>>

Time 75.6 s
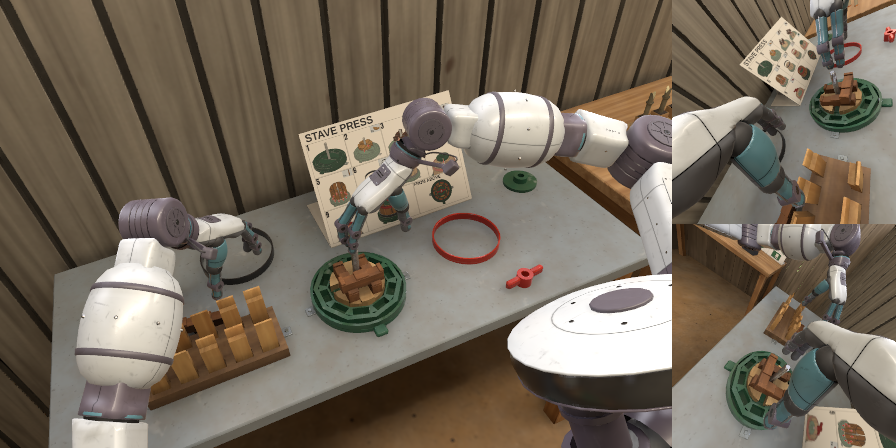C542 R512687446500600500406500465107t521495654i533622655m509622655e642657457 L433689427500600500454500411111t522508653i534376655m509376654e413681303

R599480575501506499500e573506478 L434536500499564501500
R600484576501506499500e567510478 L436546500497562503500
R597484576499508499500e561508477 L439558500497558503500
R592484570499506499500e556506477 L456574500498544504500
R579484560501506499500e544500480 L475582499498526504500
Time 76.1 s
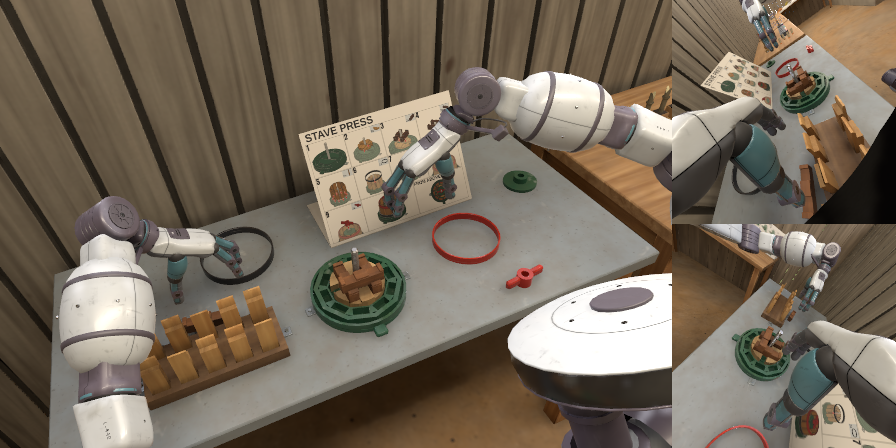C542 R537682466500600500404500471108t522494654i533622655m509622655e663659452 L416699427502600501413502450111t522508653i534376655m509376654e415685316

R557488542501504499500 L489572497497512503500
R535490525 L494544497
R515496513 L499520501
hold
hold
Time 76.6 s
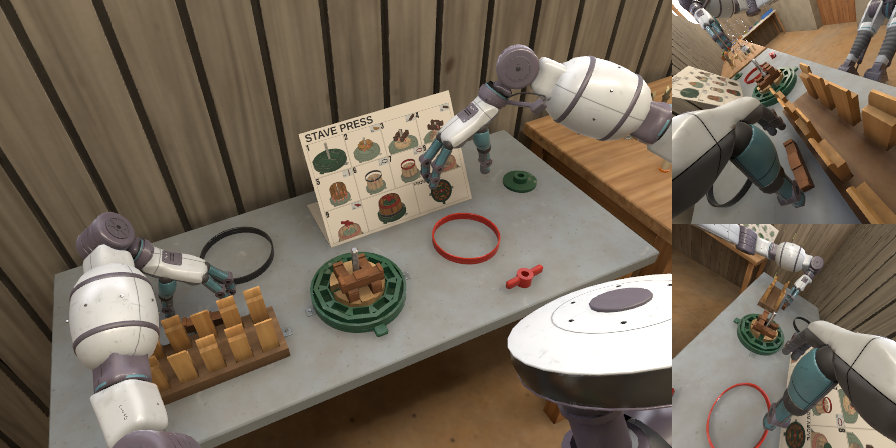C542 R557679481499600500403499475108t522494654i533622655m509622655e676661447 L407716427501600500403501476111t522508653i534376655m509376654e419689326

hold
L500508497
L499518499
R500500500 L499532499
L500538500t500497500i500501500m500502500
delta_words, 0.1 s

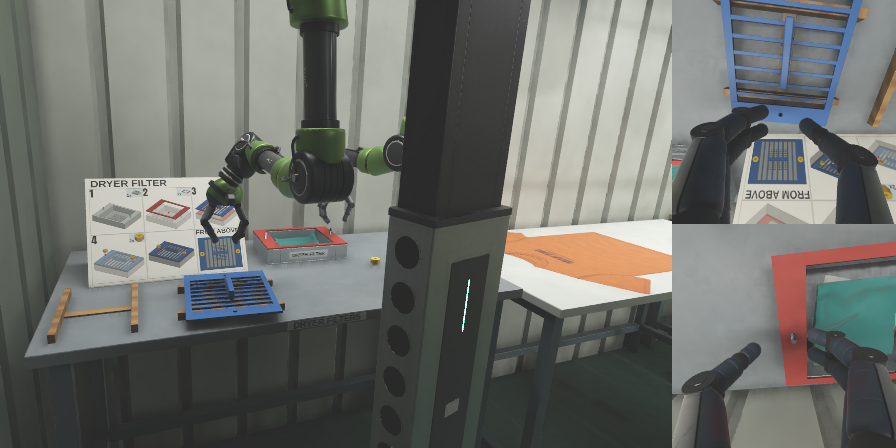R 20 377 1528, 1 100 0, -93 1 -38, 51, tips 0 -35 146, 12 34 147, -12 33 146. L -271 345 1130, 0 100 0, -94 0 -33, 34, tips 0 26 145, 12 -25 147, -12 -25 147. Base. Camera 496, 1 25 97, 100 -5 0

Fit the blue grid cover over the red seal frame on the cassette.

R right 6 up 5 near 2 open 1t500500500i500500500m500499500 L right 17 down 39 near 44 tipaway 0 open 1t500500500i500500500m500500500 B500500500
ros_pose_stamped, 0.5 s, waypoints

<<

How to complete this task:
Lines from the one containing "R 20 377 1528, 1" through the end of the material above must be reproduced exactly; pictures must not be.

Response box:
R 20 377 1528, 1 100 0, -93 1 -38, 51, tips 0 -35 146, 12 34 147, -12 33 146. L -271 345 1130, 0 100 0, -94 0 -33, 34, tips 0 26 145, 12 -25 147, -12 -25 147. Base. Camera 496, 1 25 97, 100 -5 0

Fit the blue grid cover over the red seal frame on the cassette.

R right 6 up 5 near 2 open 1t500500500i500500500m500499500 L right 17 down 39 near 44 tipaway 0 open 1t500500500i500500500m500500500 B500500500
ros_pose_stamped, 0.5 s, waypoints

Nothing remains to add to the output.